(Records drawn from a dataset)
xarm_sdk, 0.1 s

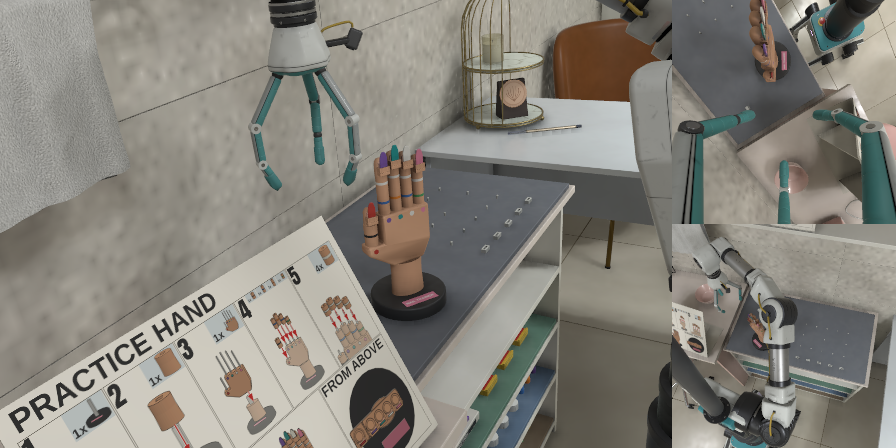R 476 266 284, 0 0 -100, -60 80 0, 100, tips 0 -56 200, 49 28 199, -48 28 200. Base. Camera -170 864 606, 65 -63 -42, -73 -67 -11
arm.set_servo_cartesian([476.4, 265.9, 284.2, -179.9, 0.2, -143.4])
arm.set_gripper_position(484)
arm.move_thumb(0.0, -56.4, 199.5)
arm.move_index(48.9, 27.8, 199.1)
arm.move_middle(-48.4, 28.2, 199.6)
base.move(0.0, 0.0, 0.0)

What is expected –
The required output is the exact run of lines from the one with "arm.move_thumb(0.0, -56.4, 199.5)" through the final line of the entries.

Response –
arm.move_thumb(0.0, -56.4, 199.5)
arm.move_index(48.9, 27.8, 199.1)
arm.move_middle(-48.4, 28.2, 199.6)
base.move(0.0, 0.0, 0.0)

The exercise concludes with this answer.